A new study published by researchers from Bar Ilan University and Germany revealed "memory" patterns in the dates of earthquakes' appearances
Do earthquakes have a memory, or is it perhaps a random phenomenon that occurs without warning at any time? Is it possible to derive insights from the devastating earthquakes of the past year that will improve the ability to warn of future earthquakes?
A new study conducted by Prof. Shlomo Havlin from the Physics Department at Bar Ilan University and his colleagues from Israel and Germany answers this question in the affirmative. The research reveals that earthquakes create statistical patterns, with the help of which it will be possible to improve the predictability of their recurrence.
Prof. Heblin's research, which was carried out in collaboration with Prof. Armin Bunde from the Justus Leibig University from the city of Giessen in Germany, and the doctoral student from Bar Ilan Valerie Levina, was published (11/11/2005) in the prestigious scientific journal Physical Review Letters ), published by the American Physical Society.
Prof. Heblin and his team developed, using the scaling theory accepted in statistical physics, a mathematical function that tries to describe the statistics of the time intervals between earthquakes of similar intensities. The calibration theory makes it possible to extrapolate from low-intensity vibration characteristics for which there are good statistics, to high-intensity vibrations for which there is no sufficient data for statistical analysis. The researchers analyzed data files of earthquakes that occurred in the last decades around the world. The findings reveal that the time interval until the next earthquake in a certain place depends on the time interval between the previous earthquakes of similar intensity and in the same place. The memory is expressed in the fact that if there is a shorter-than-average time interval between earthquakes in a certain area, there is a high chance that the next earthquake will also occur within a shorter-than-average period of time. And if the time interval between two earthquakes that occurred in a certain place is greater than the average, the time interval until the next earthquake will also be greater than the average.

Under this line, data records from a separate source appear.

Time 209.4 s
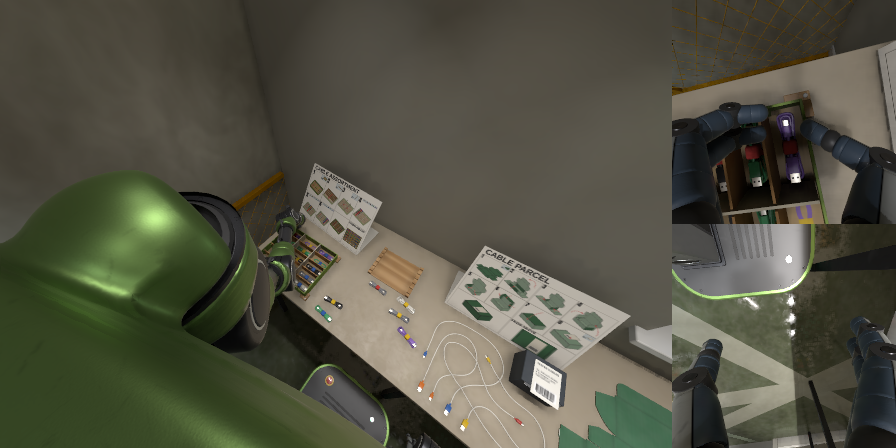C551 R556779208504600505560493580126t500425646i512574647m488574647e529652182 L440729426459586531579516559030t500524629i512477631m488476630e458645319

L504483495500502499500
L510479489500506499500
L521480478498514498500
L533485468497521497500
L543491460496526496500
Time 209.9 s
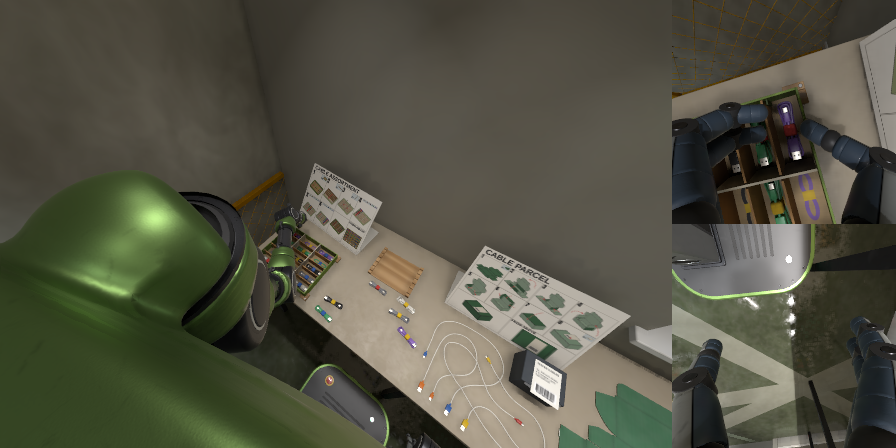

This memory effect may help to understand the appearance of clusters of strong earthquakes (Clustering) like those that occurred in Asia, and even explains the relatively long wait for the next big earthquake in Tokyo and San Francisco. The time interval since the last major earthquakes in each of these cities is significantly greater than the average time intervals between the previous major earthquakes there.
Prof. Heblin and his team analyzed the historical statistics of repeated appearances of earthquakes above certain intensities (from 2 to 5.5 on the Richter scale). They used data collected from records of seismic activity at active sites around the world, including northern and southern California, Japan and New Zealand.
"This is the first time that memory has been discovered in the appearance of earthquakes," says Prof. Havlin, former dean of the Faculty of Exact Sciences at Bar Ilan University. "What we are seeing now in Asia could be a sign of the occurrence of a cluster of large earthquakes," explains Havlin, who added that his team's research may be used by both scientists and seismologists.